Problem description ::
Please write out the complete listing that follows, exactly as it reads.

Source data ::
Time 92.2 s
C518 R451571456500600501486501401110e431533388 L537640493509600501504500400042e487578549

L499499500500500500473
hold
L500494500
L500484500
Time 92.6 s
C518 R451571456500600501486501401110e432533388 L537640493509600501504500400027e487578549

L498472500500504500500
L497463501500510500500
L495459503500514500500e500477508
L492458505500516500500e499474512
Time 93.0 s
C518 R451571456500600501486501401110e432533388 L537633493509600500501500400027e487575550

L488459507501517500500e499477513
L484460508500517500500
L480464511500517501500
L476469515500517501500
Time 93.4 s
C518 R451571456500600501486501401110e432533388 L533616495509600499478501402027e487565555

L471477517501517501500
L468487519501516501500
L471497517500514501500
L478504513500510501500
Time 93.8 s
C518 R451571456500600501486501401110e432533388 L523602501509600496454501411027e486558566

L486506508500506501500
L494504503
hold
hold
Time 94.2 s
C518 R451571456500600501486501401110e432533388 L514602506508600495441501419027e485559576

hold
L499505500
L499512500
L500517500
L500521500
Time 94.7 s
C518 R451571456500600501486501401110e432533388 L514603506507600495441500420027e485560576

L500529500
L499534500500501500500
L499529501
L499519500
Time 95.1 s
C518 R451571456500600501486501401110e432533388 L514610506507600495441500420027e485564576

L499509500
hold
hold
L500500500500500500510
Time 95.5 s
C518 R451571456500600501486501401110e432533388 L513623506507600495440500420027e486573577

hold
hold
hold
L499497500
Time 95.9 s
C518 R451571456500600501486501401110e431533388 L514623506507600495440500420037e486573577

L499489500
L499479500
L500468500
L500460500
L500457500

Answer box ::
Time 92.2 s
C518 R451571456500600501486501401110e431533388 L537640493509600501504500400042e487578549

L499499500500500500473
hold
L500494500
L500484500
Time 92.6 s
C518 R451571456500600501486501401110e432533388 L537640493509600501504500400027e487578549

L498472500500504500500
L497463501500510500500
L495459503500514500500e500477508
L492458505500516500500e499474512
Time 93.0 s
C518 R451571456500600501486501401110e432533388 L537633493509600500501500400027e487575550

L488459507501517500500e499477513
L484460508500517500500
L480464511500517501500
L476469515500517501500
Time 93.4 s
C518 R451571456500600501486501401110e432533388 L533616495509600499478501402027e487565555

L471477517501517501500
L468487519501516501500
L471497517500514501500
L478504513500510501500
Time 93.8 s
C518 R451571456500600501486501401110e432533388 L523602501509600496454501411027e486558566

L486506508500506501500
L494504503
hold
hold
Time 94.2 s
C518 R451571456500600501486501401110e432533388 L514602506508600495441501419027e485559576

hold
L499505500
L499512500
L500517500
L500521500
Time 94.7 s
C518 R451571456500600501486501401110e432533388 L514603506507600495441500420027e485560576

L500529500
L499534500500501500500
L499529501
L499519500
Time 95.1 s
C518 R451571456500600501486501401110e432533388 L514610506507600495441500420027e485564576

L499509500
hold
hold
L500500500500500500510
Time 95.5 s
C518 R451571456500600501486501401110e432533388 L513623506507600495440500420027e486573577

hold
hold
hold
L499497500
Time 95.9 s
C518 R451571456500600501486501401110e431533388 L514623506507600495440500420037e486573577

L499489500
L499479500
L500468500
L500460500
L500457500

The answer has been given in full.